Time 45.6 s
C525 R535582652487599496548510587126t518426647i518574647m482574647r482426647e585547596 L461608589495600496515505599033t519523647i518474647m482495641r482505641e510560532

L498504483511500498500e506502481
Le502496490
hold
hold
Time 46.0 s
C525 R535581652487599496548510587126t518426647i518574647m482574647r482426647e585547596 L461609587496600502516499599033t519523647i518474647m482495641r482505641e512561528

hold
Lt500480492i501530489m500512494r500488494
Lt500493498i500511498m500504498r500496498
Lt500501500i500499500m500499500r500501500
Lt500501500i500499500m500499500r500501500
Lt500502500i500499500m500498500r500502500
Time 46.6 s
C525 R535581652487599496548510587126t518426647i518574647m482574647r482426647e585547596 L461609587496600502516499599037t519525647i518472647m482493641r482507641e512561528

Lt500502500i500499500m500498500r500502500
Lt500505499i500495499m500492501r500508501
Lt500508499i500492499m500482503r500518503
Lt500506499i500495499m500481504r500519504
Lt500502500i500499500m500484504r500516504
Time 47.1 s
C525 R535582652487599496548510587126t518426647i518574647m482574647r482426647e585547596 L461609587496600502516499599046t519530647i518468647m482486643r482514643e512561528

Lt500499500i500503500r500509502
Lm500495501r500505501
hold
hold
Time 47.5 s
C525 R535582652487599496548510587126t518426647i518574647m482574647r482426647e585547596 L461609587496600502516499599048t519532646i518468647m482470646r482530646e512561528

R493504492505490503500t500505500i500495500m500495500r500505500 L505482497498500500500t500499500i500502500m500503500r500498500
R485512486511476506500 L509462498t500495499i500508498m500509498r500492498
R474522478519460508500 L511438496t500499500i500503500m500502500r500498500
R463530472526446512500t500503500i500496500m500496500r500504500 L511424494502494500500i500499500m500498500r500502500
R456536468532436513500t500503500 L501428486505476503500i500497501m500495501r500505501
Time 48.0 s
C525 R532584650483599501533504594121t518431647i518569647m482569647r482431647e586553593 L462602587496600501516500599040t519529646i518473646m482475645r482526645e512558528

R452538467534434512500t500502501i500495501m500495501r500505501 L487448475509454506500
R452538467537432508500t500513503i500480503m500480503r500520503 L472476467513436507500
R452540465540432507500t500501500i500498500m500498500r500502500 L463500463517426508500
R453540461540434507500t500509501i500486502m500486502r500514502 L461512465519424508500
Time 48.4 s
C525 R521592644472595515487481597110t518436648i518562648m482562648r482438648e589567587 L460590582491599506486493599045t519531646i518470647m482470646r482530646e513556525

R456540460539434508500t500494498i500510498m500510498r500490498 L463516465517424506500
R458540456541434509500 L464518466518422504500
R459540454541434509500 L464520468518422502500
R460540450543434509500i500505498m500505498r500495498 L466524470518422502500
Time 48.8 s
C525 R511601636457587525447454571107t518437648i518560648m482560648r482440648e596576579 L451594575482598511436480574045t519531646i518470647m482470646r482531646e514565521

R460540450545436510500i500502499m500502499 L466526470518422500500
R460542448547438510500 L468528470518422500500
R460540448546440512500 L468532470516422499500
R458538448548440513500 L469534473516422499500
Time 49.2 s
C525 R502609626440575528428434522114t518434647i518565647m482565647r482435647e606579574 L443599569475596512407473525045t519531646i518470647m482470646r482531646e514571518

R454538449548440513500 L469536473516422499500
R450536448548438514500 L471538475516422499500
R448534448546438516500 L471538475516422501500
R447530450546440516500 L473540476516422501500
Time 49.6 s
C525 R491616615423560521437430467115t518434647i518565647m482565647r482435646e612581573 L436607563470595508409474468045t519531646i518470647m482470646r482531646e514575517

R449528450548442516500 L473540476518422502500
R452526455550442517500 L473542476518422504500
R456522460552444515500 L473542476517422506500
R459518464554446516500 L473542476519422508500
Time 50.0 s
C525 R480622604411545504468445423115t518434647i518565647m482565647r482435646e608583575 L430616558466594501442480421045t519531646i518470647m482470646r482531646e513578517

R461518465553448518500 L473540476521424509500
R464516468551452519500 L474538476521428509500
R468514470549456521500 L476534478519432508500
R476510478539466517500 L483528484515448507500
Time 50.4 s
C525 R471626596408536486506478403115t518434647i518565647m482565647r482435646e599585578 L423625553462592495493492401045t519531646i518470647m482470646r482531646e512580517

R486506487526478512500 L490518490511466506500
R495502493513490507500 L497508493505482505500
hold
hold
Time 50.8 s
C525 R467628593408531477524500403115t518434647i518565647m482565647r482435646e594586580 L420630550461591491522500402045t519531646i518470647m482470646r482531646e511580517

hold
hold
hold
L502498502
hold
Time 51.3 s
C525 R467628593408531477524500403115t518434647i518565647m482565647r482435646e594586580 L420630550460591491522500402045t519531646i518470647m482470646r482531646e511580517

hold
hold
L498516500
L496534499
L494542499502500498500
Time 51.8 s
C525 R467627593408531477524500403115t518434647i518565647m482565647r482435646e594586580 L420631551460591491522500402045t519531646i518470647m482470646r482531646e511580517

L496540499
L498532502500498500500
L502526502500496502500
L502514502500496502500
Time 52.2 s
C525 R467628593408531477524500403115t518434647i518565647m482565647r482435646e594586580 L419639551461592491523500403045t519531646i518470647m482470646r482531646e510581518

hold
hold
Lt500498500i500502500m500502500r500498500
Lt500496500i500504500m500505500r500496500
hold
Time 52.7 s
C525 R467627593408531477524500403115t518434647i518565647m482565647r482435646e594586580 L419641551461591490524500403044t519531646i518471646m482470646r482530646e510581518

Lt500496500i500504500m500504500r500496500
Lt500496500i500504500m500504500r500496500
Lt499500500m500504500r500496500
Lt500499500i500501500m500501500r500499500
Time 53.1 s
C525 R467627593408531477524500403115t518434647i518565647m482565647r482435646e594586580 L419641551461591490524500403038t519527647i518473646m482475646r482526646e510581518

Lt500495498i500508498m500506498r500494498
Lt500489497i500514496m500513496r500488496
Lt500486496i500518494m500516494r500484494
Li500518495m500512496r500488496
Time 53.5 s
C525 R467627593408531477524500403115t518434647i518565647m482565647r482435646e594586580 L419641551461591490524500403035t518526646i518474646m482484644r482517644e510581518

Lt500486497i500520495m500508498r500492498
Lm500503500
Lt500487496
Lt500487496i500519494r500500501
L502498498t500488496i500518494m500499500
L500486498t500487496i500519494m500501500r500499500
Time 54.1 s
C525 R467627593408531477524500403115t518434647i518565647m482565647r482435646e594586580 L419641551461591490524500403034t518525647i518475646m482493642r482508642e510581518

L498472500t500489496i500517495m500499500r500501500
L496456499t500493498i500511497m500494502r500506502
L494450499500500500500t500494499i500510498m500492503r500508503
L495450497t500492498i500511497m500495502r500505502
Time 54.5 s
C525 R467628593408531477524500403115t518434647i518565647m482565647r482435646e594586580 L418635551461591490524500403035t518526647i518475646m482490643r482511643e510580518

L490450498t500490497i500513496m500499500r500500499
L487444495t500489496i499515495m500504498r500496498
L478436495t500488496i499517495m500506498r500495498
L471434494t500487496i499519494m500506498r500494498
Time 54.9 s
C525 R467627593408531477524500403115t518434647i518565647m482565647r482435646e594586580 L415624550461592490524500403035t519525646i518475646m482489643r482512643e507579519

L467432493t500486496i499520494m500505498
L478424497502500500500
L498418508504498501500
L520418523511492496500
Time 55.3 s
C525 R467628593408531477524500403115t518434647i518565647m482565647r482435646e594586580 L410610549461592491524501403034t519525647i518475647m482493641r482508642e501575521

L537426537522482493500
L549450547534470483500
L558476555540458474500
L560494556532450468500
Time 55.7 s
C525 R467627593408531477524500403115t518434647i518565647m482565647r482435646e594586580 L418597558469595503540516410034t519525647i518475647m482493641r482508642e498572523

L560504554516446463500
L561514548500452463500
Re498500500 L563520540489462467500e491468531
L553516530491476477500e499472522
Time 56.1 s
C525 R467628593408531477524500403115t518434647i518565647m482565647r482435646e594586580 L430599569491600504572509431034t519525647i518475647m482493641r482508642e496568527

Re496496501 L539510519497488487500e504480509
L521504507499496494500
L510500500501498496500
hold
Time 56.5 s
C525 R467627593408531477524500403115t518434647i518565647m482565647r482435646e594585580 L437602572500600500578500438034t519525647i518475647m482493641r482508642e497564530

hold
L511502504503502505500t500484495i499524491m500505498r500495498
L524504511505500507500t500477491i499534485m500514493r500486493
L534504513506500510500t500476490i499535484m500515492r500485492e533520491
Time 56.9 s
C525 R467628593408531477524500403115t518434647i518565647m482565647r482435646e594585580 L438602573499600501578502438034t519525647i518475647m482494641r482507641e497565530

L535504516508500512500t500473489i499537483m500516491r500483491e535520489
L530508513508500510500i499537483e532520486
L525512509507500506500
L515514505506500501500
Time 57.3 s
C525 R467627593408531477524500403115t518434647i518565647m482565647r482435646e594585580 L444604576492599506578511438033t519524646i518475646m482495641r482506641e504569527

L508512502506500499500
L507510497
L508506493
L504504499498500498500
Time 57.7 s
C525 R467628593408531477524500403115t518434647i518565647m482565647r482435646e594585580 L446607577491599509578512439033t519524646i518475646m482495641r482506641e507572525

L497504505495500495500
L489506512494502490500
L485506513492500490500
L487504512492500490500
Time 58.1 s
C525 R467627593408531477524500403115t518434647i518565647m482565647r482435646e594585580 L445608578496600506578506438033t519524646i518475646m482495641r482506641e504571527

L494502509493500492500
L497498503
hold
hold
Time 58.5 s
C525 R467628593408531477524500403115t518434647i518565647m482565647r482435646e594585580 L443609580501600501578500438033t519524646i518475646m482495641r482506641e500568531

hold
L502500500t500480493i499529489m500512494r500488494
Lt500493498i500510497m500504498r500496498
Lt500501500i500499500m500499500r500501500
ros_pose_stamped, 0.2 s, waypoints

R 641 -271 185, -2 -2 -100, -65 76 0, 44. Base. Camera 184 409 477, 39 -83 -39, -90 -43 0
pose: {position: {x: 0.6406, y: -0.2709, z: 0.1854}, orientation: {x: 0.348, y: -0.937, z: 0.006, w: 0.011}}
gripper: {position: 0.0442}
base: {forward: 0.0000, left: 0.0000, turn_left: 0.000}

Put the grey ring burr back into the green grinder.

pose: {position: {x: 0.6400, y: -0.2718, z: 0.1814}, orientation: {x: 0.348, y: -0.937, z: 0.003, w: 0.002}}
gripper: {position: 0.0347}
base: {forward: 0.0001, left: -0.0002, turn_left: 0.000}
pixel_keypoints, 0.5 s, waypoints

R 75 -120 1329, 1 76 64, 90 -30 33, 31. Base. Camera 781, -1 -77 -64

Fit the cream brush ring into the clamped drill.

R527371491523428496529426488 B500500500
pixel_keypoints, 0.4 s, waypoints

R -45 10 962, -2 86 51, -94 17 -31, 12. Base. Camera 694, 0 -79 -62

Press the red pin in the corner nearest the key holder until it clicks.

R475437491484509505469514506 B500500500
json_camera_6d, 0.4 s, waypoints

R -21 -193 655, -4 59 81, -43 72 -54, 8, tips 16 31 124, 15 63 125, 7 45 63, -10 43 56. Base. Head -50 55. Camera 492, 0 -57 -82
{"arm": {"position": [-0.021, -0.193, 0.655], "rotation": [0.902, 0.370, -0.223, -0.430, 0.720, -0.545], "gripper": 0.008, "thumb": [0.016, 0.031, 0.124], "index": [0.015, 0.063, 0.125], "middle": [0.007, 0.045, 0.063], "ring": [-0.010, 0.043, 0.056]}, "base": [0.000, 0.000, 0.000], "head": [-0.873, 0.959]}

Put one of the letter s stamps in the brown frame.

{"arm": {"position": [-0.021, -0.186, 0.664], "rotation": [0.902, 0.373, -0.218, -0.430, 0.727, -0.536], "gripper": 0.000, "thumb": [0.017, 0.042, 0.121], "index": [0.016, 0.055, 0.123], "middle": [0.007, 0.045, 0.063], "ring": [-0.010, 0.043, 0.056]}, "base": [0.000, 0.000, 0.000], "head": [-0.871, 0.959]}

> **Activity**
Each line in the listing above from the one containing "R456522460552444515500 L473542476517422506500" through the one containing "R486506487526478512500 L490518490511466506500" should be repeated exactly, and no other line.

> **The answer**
R456522460552444515500 L473542476517422506500
R459518464554446516500 L473542476519422508500
Time 50.0 s
C525 R480622604411545504468445423115t518434647i518565647m482565647r482435646e608583575 L430616558466594501442480421045t519531646i518470647m482470646r482531646e513578517

R461518465553448518500 L473540476521424509500
R464516468551452519500 L474538476521428509500
R468514470549456521500 L476534478519432508500
R476510478539466517500 L483528484515448507500
Time 50.4 s
C525 R471626596408536486506478403115t518434647i518565647m482565647r482435646e599585578 L423625553462592495493492401045t519531646i518470647m482470646r482531646e512580517

R486506487526478512500 L490518490511466506500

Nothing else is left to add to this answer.